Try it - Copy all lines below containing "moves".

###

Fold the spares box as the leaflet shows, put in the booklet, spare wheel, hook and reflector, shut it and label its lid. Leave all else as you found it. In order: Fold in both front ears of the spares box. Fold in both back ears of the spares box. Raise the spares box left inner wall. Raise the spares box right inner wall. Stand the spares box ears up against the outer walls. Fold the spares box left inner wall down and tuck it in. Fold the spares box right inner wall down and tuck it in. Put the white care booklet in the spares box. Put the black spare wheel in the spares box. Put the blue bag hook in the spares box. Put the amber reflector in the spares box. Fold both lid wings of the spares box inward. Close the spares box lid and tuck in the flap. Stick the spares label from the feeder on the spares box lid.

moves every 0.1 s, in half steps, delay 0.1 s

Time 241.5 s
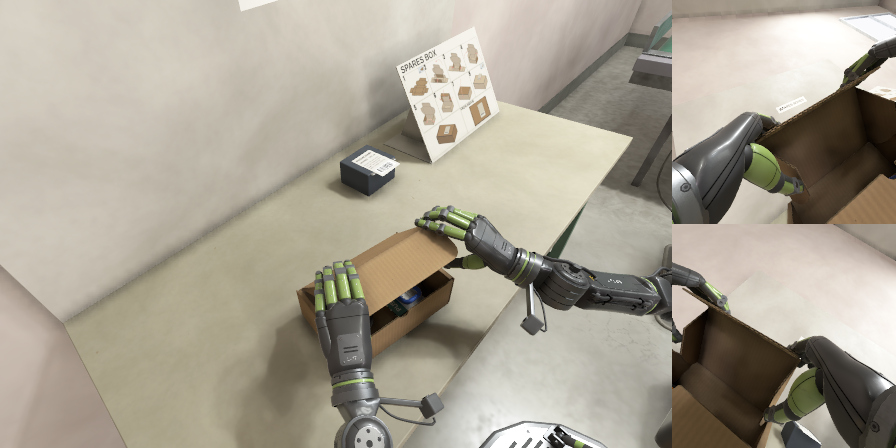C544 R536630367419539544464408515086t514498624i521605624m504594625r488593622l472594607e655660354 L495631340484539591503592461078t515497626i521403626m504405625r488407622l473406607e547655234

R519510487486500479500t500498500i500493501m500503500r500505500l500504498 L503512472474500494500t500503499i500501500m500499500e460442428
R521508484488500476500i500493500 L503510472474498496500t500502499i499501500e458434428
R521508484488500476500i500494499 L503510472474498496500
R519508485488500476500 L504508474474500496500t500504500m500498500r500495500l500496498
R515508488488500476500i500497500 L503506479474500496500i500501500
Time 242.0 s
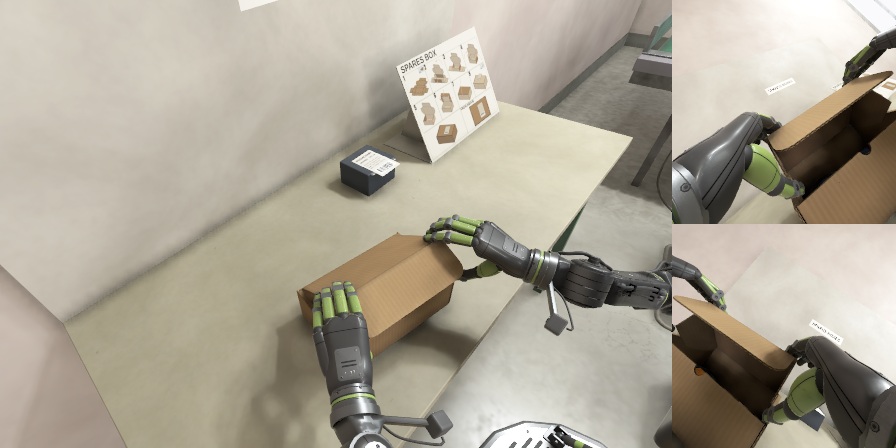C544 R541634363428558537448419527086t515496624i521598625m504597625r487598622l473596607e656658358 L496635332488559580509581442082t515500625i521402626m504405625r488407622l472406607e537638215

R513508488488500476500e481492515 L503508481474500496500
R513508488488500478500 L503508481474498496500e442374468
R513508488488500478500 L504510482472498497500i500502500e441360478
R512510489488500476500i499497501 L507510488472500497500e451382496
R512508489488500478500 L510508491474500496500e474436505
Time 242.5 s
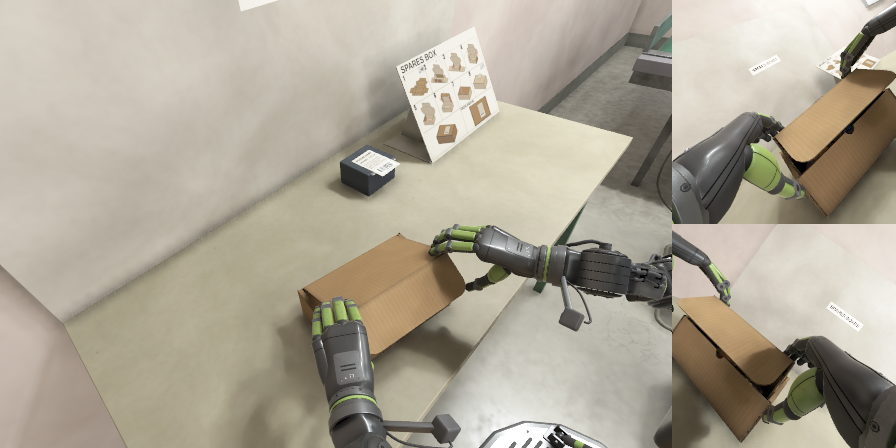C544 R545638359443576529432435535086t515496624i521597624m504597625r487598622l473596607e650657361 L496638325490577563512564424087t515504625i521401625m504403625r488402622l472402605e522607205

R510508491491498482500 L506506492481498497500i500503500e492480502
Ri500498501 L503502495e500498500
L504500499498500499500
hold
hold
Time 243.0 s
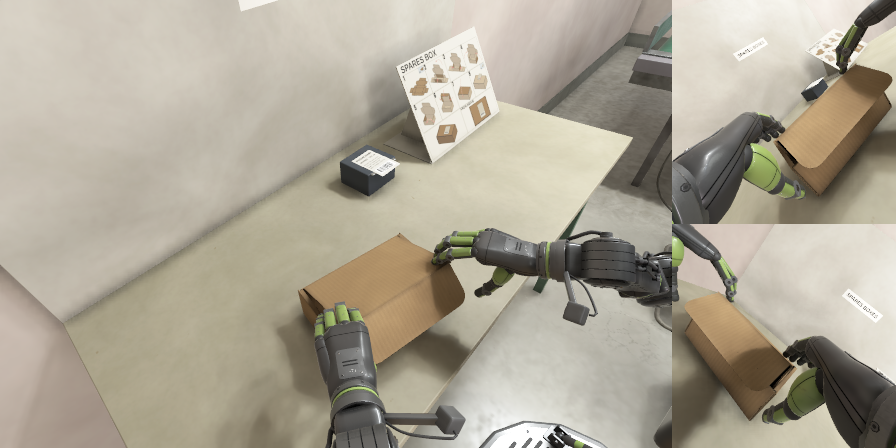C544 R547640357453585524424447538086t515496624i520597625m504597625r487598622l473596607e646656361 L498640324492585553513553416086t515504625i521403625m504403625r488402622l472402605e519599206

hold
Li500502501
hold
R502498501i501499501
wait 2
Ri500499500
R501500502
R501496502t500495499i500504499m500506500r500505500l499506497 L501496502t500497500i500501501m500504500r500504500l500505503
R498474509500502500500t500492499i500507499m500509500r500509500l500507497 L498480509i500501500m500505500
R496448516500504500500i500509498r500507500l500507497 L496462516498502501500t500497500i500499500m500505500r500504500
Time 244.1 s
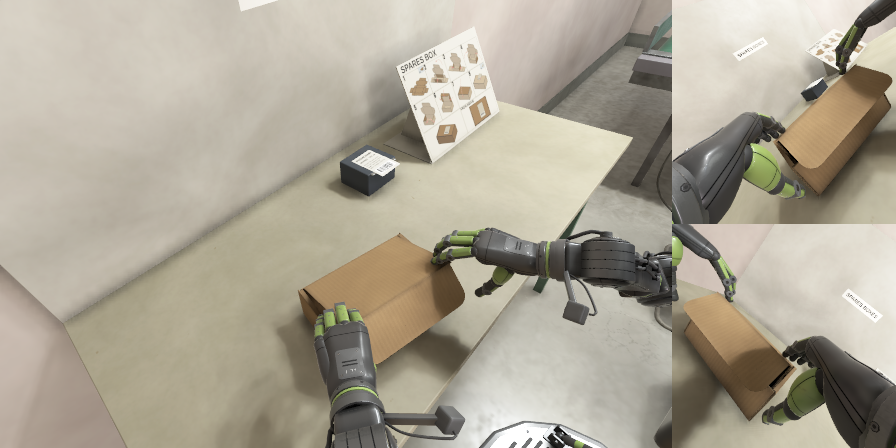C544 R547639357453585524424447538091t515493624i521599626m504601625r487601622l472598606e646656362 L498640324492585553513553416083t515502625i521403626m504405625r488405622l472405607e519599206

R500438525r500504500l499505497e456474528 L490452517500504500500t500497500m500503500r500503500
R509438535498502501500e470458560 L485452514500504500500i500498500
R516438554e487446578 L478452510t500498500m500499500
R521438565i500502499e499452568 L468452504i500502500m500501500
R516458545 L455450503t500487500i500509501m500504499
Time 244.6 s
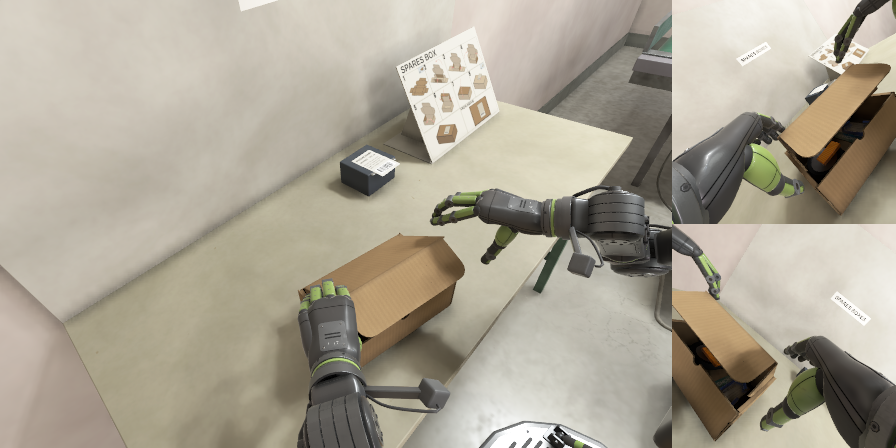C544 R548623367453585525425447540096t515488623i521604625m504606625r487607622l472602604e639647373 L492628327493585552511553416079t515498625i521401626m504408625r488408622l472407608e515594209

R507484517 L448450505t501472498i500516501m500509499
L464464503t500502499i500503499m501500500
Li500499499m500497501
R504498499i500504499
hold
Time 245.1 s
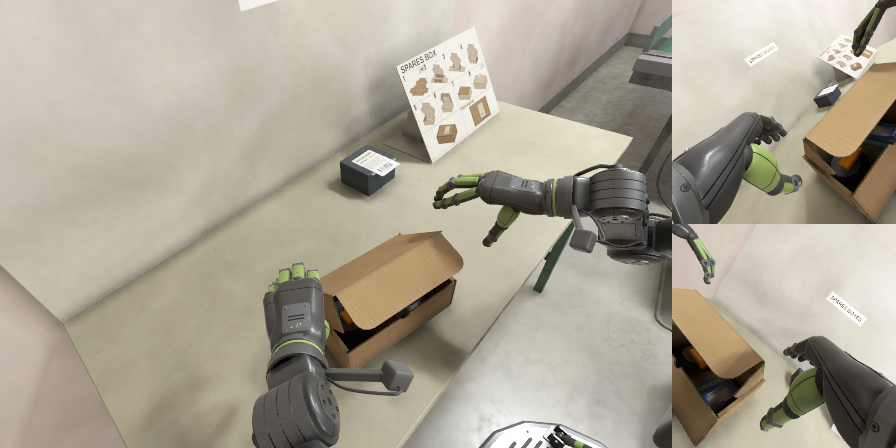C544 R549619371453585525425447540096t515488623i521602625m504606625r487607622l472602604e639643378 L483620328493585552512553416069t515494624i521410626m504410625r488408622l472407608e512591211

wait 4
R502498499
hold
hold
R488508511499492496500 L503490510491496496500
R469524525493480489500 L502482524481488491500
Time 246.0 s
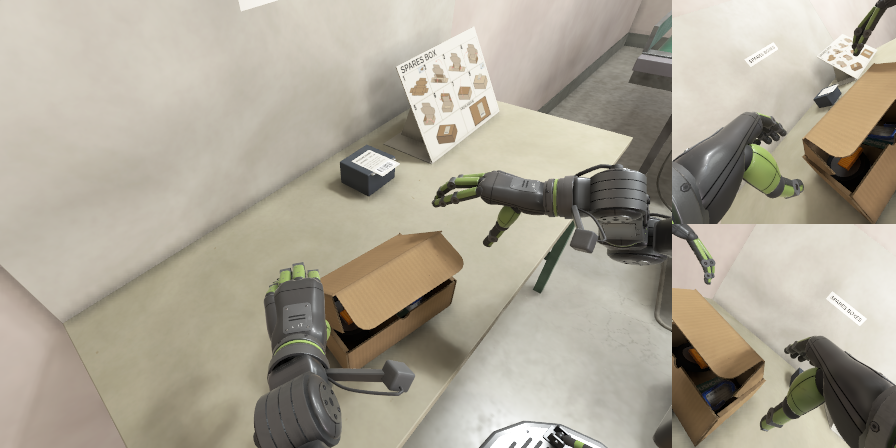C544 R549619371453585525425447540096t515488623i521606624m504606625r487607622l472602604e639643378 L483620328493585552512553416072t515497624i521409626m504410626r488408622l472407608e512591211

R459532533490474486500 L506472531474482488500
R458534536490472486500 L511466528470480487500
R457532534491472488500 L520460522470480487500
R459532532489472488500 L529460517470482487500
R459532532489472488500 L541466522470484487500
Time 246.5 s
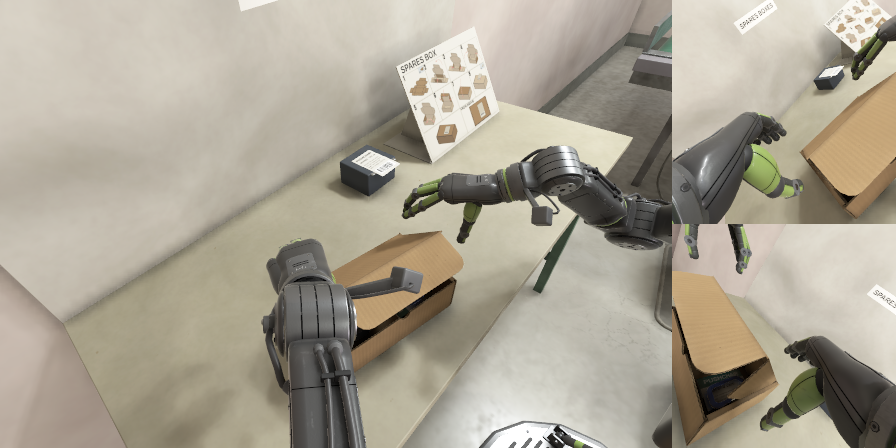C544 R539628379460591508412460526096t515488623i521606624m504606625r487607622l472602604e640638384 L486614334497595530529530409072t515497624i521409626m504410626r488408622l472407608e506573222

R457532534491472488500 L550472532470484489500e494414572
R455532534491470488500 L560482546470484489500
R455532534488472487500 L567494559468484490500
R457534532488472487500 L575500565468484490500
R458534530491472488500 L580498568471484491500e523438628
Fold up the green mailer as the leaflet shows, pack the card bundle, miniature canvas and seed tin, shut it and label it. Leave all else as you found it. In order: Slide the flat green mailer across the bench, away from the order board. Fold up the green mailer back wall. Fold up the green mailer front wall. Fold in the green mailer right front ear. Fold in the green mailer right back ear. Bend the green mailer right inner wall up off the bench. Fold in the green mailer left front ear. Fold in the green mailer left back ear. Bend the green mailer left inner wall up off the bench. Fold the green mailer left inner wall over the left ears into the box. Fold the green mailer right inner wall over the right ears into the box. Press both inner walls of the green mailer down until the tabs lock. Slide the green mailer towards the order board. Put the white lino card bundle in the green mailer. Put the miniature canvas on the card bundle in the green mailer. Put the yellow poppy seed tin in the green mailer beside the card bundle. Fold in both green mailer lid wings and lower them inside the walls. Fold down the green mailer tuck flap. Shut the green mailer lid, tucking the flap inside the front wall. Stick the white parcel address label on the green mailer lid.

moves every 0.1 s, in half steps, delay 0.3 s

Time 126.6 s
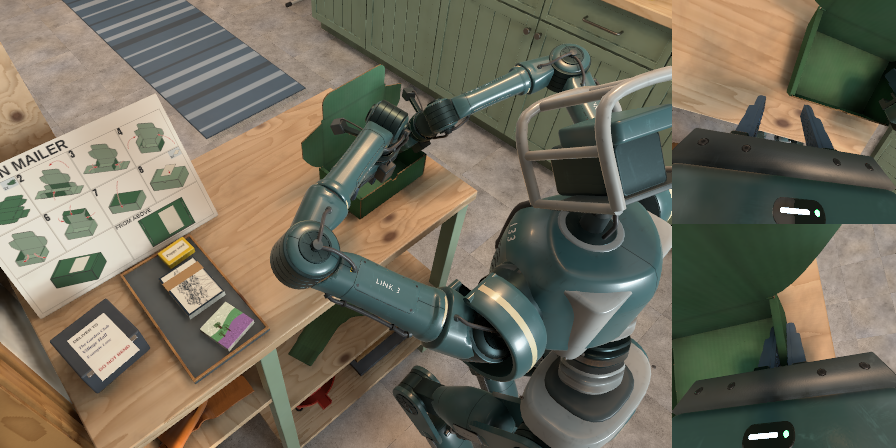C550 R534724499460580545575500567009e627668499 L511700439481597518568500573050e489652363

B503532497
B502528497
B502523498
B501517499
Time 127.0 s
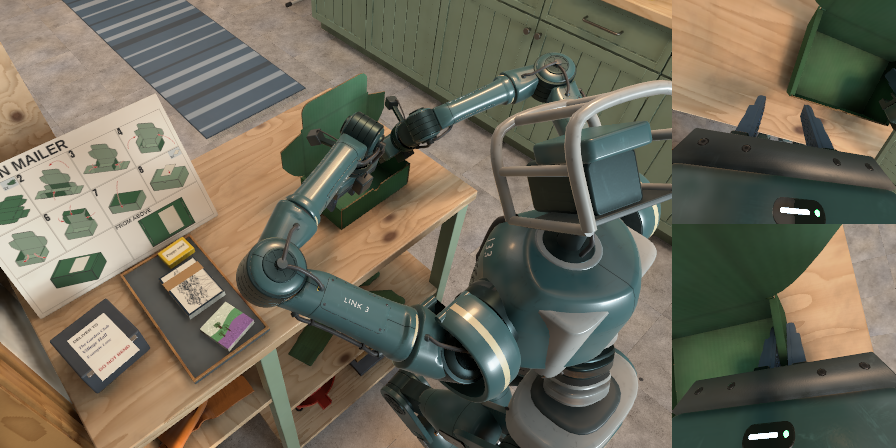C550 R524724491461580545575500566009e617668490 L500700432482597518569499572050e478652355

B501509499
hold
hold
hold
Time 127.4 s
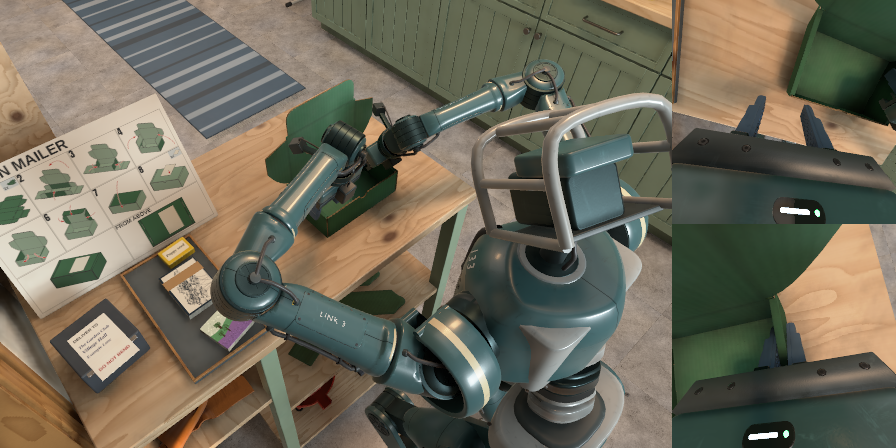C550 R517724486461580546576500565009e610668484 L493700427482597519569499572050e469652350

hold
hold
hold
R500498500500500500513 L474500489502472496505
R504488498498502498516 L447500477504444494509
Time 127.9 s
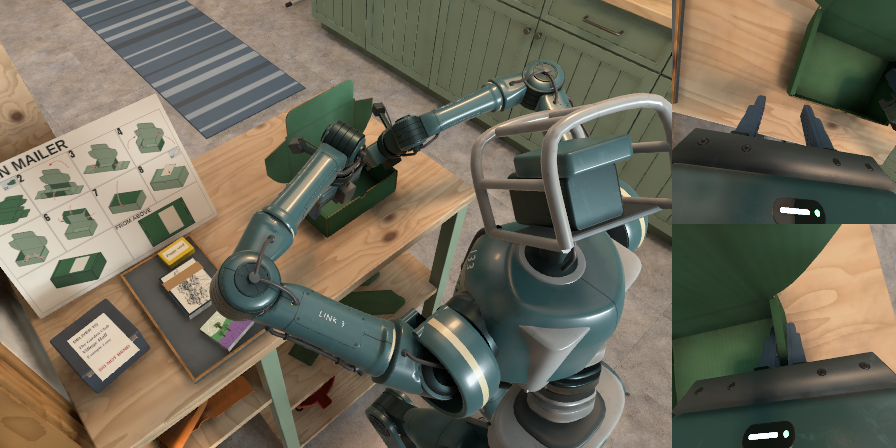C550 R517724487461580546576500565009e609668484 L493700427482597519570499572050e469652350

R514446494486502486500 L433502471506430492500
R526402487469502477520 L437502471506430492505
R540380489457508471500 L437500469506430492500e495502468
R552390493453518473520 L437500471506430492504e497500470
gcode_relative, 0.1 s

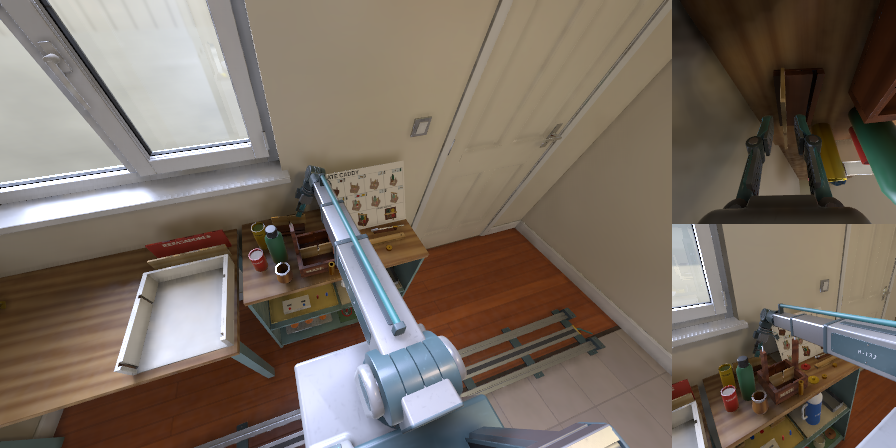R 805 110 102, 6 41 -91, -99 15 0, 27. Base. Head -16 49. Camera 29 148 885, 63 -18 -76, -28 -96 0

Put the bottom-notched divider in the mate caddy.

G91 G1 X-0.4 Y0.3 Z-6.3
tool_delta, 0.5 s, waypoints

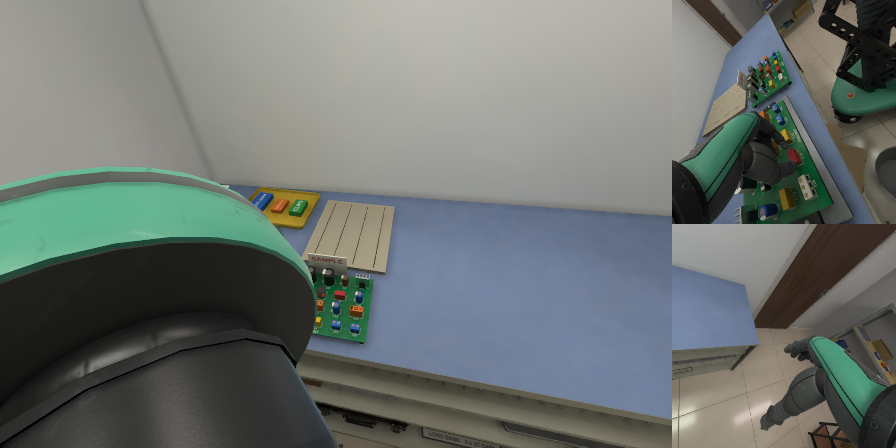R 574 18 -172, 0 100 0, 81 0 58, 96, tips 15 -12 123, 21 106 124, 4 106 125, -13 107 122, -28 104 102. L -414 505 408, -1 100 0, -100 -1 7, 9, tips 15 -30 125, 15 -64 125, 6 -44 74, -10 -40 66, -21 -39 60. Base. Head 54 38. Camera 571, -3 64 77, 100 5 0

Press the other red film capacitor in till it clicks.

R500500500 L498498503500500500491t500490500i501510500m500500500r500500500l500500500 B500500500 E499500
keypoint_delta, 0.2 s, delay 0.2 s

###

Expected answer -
moves every 0.1 s, in half steps, delay 0.1 s
moves every 0.1 s, in half steps, delay 0.3 s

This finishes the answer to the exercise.